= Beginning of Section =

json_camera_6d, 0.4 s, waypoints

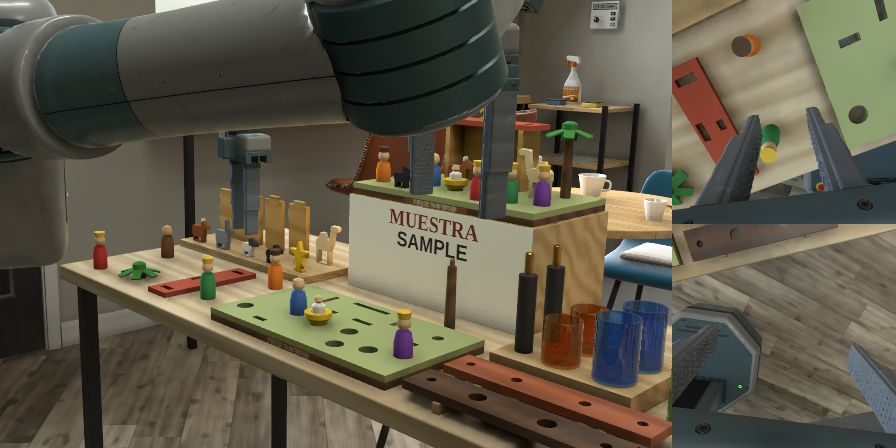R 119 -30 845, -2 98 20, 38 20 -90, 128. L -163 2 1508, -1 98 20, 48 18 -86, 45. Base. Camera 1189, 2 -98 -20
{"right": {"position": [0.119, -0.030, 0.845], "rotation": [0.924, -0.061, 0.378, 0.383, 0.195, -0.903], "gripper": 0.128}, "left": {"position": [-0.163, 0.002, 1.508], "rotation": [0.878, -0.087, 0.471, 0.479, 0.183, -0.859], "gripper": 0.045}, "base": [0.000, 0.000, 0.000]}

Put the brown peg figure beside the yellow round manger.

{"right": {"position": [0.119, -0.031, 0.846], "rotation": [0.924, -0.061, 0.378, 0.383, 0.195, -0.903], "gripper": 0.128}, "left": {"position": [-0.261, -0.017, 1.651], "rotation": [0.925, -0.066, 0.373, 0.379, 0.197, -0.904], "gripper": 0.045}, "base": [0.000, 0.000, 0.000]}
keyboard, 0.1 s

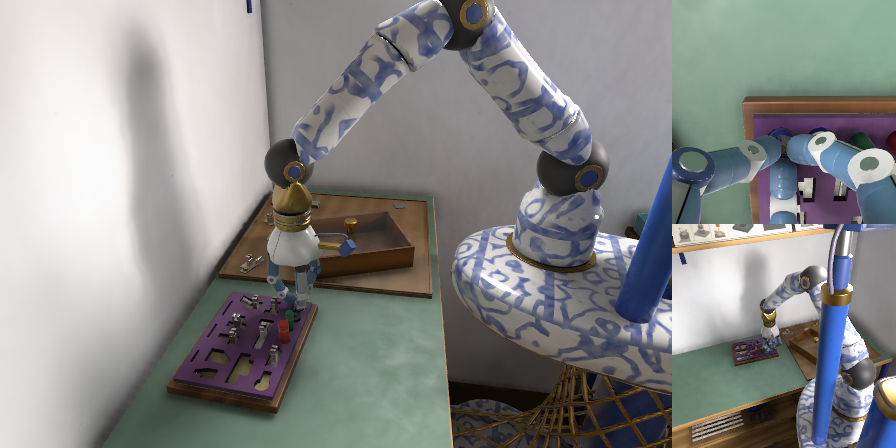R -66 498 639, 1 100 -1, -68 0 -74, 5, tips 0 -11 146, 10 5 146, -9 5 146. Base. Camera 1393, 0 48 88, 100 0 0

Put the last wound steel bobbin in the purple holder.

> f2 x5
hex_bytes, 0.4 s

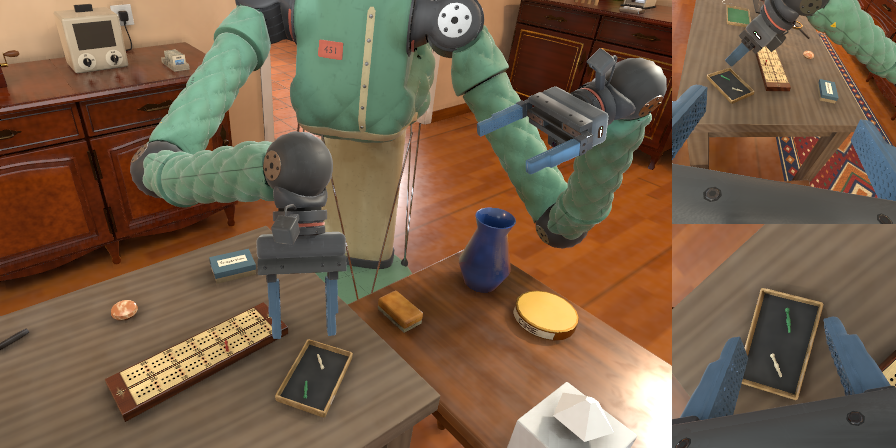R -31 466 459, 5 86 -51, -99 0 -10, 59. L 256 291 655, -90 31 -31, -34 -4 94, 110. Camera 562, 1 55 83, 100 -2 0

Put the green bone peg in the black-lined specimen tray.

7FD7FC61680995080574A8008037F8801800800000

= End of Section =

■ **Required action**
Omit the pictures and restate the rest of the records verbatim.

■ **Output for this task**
json_camera_6d, 0.4 s, waypoints

R 119 -30 845, -2 98 20, 38 20 -90, 128. L -163 2 1508, -1 98 20, 48 18 -86, 45. Base. Camera 1189, 2 -98 -20
{"right": {"position": [0.119, -0.030, 0.845], "rotation": [0.924, -0.061, 0.378, 0.383, 0.195, -0.903], "gripper": 0.128}, "left": {"position": [-0.163, 0.002, 1.508], "rotation": [0.878, -0.087, 0.471, 0.479, 0.183, -0.859], "gripper": 0.045}, "base": [0.000, 0.000, 0.000]}

Put the brown peg figure beside the yellow round manger.

{"right": {"position": [0.119, -0.031, 0.846], "rotation": [0.924, -0.061, 0.378, 0.383, 0.195, -0.903], "gripper": 0.128}, "left": {"position": [-0.261, -0.017, 1.651], "rotation": [0.925, -0.066, 0.373, 0.379, 0.197, -0.904], "gripper": 0.045}, "base": [0.000, 0.000, 0.000]}
keyboard, 0.1 s

R -66 498 639, 1 100 -1, -68 0 -74, 5, tips 0 -11 146, 10 5 146, -9 5 146. Base. Camera 1393, 0 48 88, 100 0 0

Put the last wound steel bobbin in the purple holder.

> f2 x5
hex_bytes, 0.4 s

R -31 466 459, 5 86 -51, -99 0 -10, 59. L 256 291 655, -90 31 -31, -34 -4 94, 110. Camera 562, 1 55 83, 100 -2 0

Put the green bone peg in the black-lined specimen tray.

7FD7FC61680995080574A8008037F8801800800000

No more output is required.